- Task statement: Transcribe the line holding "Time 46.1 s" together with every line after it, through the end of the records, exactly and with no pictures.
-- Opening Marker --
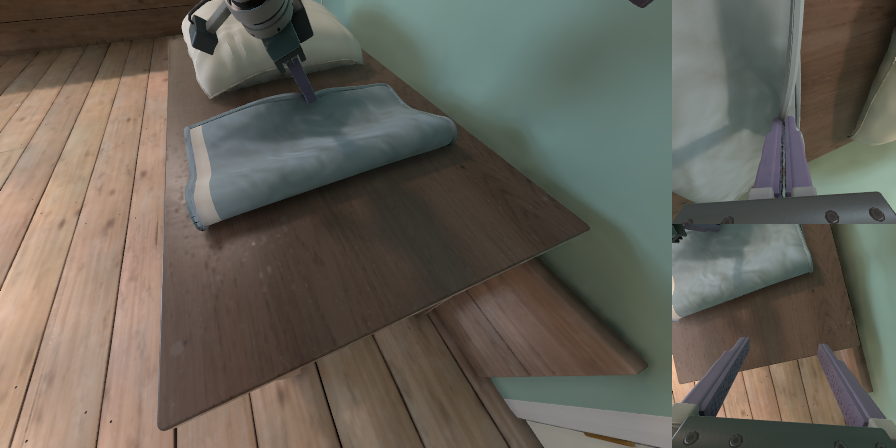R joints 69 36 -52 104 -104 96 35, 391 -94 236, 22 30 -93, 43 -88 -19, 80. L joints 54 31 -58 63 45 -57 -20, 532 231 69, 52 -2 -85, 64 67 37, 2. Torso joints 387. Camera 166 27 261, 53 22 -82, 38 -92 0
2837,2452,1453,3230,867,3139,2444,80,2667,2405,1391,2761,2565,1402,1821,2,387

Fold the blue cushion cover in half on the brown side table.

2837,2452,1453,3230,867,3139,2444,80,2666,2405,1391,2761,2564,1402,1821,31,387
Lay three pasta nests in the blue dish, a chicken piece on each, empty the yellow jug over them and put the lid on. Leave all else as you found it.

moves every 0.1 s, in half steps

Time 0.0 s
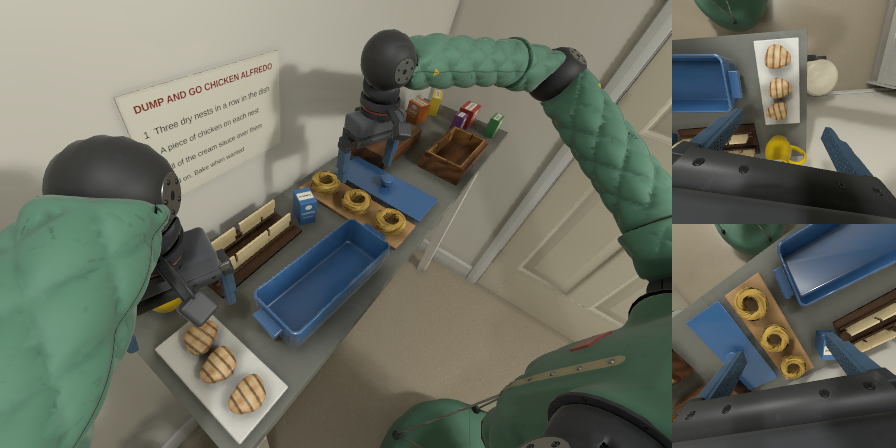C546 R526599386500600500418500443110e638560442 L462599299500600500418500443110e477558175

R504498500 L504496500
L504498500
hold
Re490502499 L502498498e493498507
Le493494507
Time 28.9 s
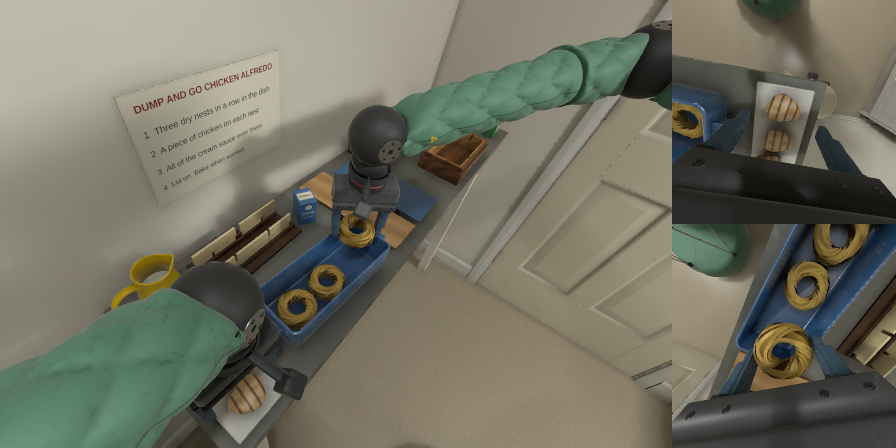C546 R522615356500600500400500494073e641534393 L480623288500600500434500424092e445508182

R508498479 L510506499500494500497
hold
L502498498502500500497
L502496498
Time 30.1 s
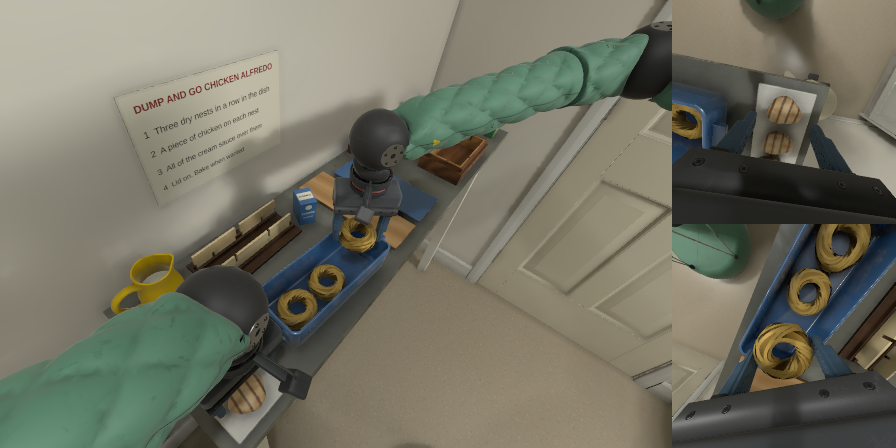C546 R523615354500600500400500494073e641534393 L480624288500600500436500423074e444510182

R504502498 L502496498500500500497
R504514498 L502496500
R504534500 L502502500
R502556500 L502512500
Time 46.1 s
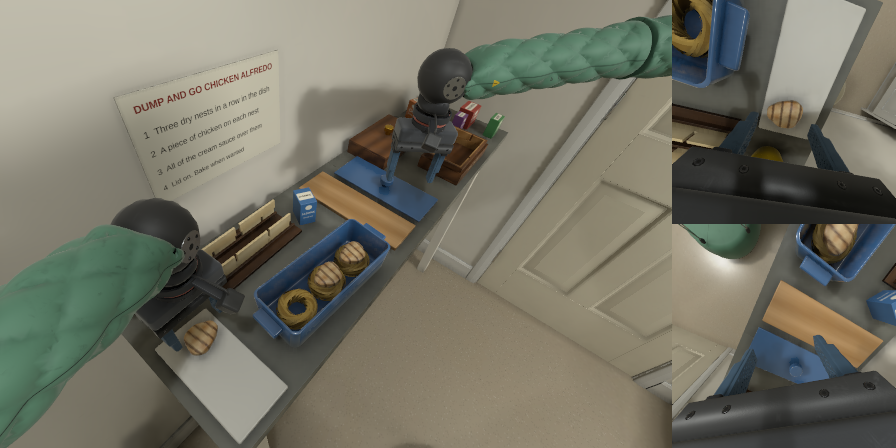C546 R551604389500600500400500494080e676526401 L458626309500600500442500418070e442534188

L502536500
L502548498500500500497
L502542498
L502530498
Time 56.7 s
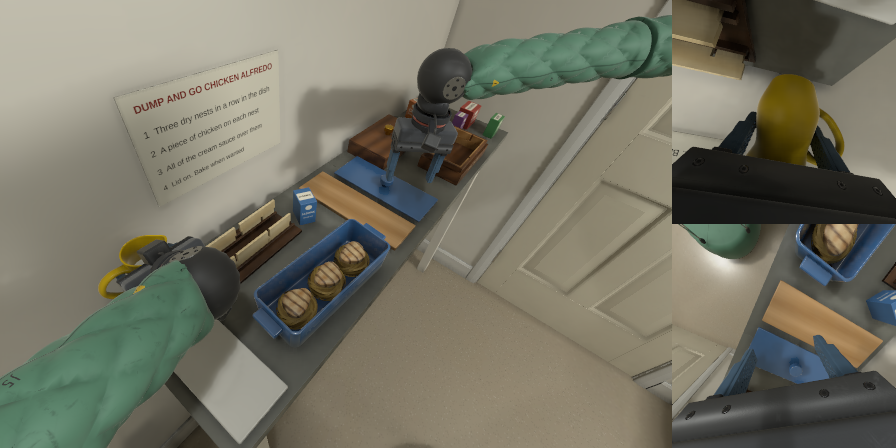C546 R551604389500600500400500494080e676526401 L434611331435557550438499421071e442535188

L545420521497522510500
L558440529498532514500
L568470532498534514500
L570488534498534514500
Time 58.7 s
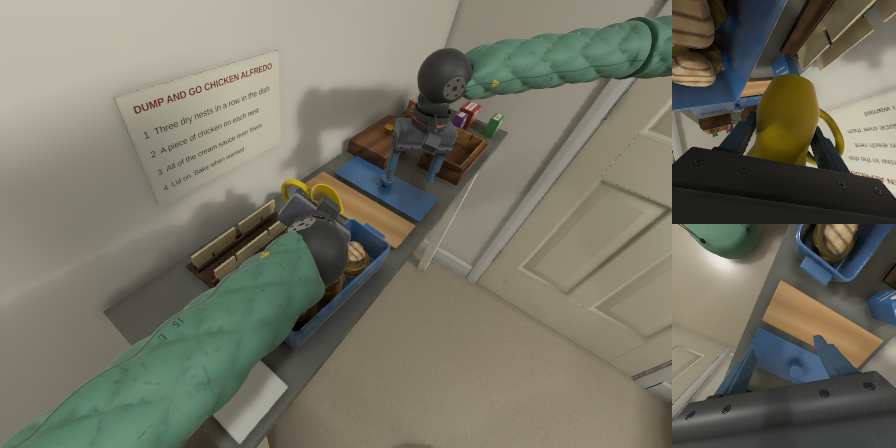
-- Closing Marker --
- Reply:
Time 46.1 s
C546 R551604389500600500400500494080e676526401 L458626309500600500442500418070e442534188

L502536500
L502548498500500500497
L502542498
L502530498
Time 56.7 s
C546 R551604389500600500400500494080e676526401 L434611331435557550438499421071e442535188

L545420521497522510500
L558440529498532514500
L568470532498534514500
L570488534498534514500
Time 58.7 s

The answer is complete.